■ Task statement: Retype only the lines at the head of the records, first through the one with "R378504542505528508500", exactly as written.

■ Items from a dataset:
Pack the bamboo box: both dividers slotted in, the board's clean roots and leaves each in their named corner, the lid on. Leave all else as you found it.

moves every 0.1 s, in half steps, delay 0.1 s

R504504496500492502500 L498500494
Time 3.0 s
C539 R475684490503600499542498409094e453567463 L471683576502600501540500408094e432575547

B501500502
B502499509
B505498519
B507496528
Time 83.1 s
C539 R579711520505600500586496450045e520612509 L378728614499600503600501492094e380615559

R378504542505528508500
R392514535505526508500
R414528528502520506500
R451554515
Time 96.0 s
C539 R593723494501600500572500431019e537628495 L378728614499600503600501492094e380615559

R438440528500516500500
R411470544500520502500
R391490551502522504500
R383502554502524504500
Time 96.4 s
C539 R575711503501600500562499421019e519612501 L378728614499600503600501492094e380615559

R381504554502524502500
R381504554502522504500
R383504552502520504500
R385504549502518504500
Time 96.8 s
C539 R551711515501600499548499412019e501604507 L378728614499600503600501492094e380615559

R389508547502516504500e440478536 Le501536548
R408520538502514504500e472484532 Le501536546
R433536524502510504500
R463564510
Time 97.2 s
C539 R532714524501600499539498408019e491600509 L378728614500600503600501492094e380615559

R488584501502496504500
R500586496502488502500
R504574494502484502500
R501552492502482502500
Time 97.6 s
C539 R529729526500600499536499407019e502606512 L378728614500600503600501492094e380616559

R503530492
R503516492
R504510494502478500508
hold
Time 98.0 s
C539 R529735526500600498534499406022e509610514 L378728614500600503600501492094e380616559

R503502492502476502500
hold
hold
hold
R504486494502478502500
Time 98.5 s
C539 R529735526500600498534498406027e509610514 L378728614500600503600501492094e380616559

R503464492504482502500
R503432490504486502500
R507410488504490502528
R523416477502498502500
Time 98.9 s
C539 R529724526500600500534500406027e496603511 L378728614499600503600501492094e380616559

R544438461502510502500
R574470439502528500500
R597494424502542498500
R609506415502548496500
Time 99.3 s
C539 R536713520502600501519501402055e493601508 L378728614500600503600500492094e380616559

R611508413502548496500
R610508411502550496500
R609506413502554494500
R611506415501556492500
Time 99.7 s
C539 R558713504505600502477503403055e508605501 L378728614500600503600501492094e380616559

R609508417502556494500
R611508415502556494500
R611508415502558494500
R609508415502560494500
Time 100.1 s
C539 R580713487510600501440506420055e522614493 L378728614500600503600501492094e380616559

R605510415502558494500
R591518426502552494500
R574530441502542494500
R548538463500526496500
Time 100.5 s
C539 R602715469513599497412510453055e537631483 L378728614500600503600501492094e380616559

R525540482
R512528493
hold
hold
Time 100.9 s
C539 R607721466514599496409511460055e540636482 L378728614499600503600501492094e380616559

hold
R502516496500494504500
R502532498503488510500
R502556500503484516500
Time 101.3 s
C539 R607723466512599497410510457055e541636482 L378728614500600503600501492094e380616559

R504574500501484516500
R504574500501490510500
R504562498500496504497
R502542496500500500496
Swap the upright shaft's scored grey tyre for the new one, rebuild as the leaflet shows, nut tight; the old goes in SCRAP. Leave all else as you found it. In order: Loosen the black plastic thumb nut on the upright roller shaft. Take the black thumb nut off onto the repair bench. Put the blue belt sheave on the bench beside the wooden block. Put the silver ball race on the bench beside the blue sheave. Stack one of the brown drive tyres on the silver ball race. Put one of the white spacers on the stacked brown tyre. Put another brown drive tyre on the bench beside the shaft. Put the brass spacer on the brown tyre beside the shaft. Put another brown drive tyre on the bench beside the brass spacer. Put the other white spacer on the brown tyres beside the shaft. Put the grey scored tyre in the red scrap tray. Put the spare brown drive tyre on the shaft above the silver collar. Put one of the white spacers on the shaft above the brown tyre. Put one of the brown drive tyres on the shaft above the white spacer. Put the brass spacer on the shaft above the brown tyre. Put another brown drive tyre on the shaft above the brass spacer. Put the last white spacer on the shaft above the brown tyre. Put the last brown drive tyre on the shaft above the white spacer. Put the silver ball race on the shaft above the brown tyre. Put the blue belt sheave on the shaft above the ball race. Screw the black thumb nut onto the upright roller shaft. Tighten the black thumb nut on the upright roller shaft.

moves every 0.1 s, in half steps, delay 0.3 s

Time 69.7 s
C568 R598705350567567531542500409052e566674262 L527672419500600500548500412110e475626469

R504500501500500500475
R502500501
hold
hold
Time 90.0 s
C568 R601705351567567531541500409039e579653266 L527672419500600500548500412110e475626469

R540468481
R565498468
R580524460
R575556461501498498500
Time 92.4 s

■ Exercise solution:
Pack the bamboo box: both dividers slotted in, the board's clean roots and leaves each in their named corner, the lid on. Leave all else as you found it.

moves every 0.1 s, in half steps, delay 0.1 s

R504504496500492502500 L498500494
Time 3.0 s
C539 R475684490503600499542498409094e453567463 L471683576502600501540500408094e432575547

B501500502
B502499509
B505498519
B507496528
Time 83.1 s
C539 R579711520505600500586496450045e520612509 L378728614499600503600501492094e380615559

R378504542505528508500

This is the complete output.